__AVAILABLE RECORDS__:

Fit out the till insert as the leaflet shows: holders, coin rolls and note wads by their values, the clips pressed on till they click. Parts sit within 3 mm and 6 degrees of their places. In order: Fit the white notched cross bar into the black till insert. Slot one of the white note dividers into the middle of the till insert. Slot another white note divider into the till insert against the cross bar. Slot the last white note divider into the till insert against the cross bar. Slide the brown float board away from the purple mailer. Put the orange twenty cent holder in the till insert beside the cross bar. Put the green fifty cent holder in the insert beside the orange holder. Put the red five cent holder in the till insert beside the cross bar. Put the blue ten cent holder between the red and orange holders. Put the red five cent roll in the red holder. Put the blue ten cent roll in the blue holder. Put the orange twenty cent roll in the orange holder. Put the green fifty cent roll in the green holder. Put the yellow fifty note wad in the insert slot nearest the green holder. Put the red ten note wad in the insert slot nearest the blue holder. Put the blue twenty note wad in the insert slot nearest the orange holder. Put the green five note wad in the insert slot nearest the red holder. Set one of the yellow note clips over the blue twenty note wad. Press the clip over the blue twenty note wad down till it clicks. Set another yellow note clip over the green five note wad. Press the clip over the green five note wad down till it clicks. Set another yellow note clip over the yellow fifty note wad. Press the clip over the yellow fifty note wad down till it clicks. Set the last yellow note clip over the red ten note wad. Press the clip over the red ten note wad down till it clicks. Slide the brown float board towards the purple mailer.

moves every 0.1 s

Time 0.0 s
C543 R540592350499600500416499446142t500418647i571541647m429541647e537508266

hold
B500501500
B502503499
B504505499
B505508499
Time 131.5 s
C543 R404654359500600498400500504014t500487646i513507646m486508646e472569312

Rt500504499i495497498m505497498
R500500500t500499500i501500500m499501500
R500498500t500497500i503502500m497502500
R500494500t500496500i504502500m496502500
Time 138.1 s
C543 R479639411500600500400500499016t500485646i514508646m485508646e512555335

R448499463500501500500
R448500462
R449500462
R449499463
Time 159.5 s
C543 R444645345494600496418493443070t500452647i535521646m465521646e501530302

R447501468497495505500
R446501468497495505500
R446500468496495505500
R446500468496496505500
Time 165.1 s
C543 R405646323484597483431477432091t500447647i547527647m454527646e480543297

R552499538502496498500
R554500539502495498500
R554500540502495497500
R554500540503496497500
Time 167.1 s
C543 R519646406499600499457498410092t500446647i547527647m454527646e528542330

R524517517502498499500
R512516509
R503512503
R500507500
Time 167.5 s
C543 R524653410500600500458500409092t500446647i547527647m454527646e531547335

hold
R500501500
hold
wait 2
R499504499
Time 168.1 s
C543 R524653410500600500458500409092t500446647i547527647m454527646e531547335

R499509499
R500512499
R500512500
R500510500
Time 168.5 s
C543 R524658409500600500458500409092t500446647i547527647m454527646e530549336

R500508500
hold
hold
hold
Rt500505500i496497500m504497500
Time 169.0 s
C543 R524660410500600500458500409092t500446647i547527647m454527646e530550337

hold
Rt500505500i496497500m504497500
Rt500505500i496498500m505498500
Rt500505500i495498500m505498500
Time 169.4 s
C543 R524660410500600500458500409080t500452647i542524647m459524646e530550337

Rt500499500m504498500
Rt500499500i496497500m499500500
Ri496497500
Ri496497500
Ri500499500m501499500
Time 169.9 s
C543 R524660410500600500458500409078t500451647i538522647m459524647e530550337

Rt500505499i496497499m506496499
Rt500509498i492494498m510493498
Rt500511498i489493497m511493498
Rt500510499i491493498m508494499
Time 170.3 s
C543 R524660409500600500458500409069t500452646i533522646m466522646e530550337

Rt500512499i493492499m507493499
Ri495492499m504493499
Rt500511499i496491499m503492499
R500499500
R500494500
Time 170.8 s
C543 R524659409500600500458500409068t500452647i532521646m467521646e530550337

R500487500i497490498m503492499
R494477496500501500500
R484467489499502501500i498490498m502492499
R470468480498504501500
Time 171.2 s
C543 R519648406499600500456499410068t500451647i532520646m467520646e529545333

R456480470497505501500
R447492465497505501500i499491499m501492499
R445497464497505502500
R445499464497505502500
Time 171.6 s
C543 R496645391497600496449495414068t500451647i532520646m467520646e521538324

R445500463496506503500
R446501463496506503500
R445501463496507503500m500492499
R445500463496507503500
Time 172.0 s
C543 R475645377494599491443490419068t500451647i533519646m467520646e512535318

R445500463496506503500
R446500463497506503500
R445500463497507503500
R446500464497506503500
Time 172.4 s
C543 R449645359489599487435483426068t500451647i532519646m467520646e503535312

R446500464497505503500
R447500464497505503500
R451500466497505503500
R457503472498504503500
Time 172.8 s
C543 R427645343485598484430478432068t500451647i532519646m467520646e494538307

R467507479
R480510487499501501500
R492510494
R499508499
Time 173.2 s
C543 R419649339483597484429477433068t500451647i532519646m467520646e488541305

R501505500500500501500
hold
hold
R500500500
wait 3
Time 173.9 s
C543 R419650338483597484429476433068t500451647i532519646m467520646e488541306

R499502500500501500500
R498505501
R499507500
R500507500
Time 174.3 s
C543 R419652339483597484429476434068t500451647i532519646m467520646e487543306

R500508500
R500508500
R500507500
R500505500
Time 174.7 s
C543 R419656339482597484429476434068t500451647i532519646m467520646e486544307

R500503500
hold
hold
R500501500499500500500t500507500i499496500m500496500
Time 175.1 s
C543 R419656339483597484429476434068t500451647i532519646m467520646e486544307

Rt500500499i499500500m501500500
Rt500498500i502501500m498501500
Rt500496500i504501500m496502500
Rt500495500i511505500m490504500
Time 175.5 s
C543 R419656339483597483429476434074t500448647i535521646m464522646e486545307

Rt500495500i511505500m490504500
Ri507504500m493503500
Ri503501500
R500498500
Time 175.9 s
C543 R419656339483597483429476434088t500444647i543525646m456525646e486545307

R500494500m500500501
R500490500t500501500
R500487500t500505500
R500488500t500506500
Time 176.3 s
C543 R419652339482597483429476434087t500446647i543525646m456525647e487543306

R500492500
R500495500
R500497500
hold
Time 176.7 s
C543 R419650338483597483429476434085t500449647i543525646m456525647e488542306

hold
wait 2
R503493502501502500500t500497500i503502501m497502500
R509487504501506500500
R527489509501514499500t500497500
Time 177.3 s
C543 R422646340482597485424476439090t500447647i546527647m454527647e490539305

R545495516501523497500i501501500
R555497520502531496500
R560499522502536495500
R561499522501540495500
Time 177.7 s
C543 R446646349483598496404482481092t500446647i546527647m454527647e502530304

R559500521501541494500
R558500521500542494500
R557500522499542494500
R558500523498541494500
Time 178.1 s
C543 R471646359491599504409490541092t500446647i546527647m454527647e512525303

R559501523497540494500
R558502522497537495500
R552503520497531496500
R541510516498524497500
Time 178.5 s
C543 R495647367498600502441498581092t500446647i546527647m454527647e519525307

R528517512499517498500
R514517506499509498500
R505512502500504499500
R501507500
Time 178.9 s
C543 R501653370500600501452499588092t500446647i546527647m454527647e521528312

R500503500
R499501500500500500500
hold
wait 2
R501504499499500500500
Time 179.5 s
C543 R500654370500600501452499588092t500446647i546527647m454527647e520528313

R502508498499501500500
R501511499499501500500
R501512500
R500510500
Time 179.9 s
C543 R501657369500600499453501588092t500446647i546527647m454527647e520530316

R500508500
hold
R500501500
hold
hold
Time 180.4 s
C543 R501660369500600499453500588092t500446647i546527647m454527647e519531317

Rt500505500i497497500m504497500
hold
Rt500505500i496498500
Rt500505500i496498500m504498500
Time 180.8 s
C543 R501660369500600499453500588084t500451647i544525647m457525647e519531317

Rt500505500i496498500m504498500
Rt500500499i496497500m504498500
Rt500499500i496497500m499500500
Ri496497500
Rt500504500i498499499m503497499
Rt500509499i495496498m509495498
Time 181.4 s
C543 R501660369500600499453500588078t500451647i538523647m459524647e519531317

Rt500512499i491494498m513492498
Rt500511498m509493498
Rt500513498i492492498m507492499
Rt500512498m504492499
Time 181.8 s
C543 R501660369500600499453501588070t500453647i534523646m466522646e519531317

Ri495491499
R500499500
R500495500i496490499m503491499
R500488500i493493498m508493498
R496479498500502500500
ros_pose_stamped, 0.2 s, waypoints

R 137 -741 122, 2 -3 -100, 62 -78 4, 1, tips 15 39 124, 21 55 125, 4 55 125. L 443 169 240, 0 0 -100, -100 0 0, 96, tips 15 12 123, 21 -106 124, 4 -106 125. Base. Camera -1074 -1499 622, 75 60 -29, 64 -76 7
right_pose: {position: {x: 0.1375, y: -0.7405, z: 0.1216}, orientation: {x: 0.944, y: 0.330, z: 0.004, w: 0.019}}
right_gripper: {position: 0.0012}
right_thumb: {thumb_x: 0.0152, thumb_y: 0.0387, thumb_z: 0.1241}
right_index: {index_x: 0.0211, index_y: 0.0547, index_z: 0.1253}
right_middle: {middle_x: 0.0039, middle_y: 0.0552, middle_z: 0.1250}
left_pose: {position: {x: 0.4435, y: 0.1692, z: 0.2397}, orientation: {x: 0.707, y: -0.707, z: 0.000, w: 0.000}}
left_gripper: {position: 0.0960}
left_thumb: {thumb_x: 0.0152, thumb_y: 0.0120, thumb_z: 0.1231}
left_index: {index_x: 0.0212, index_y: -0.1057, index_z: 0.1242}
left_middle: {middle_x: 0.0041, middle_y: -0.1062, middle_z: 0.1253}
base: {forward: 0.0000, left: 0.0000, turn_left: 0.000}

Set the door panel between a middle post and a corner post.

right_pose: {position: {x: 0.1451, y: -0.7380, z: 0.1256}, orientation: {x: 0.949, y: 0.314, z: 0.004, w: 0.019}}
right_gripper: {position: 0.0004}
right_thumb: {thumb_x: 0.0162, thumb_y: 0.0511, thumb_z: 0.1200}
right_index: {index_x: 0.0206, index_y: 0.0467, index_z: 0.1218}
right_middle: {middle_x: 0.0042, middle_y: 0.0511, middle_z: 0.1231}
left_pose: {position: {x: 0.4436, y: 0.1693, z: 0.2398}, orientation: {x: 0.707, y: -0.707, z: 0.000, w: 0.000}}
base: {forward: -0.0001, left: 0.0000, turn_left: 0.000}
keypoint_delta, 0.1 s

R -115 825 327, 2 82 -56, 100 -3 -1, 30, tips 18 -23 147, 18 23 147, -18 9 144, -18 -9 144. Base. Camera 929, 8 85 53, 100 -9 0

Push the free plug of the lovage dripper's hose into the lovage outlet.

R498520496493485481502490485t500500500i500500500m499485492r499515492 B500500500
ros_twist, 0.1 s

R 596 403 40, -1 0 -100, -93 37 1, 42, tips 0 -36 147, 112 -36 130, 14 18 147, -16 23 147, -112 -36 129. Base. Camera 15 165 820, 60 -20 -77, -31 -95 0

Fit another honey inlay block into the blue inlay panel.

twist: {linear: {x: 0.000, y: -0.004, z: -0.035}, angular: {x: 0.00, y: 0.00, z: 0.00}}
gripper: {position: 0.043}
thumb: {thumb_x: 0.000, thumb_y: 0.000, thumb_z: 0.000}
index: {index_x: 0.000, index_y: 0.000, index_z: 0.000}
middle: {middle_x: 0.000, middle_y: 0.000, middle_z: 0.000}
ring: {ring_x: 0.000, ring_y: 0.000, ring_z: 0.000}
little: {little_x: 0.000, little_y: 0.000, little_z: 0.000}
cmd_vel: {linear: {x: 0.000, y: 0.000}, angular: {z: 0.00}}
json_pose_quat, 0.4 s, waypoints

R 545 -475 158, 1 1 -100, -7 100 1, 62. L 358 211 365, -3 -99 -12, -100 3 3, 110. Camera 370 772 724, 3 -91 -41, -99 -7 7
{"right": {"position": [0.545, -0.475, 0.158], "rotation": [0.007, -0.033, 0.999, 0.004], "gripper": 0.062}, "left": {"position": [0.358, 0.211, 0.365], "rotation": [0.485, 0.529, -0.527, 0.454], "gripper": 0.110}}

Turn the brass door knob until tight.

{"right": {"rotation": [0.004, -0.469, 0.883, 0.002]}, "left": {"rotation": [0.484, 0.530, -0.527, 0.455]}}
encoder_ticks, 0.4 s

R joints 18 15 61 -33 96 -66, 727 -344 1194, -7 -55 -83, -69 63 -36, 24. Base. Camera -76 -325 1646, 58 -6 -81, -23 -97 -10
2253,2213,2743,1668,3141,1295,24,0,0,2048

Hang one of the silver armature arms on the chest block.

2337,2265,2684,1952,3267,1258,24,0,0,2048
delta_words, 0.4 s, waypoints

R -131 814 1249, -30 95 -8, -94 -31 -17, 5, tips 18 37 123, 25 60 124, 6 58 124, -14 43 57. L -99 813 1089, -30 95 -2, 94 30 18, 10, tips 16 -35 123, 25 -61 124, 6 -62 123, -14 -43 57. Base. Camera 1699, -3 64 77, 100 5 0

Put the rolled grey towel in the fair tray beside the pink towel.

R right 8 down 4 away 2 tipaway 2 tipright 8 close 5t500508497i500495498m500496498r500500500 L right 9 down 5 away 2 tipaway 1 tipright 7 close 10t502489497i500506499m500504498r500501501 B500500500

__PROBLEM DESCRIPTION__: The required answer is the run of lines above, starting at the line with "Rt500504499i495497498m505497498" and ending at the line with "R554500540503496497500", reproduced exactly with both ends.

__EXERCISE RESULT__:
Rt500504499i495497498m505497498
R500500500t500499500i501500500m499501500
R500498500t500497500i503502500m497502500
R500494500t500496500i504502500m496502500
Time 138.1 s
C543 R479639411500600500400500499016t500485646i514508646m485508646e512555335

R448499463500501500500
R448500462
R449500462
R449499463
Time 159.5 s
C543 R444645345494600496418493443070t500452647i535521646m465521646e501530302

R447501468497495505500
R446501468497495505500
R446500468496495505500
R446500468496496505500
Time 165.1 s
C543 R405646323484597483431477432091t500447647i547527647m454527646e480543297

R552499538502496498500
R554500539502495498500
R554500540502495497500
R554500540503496497500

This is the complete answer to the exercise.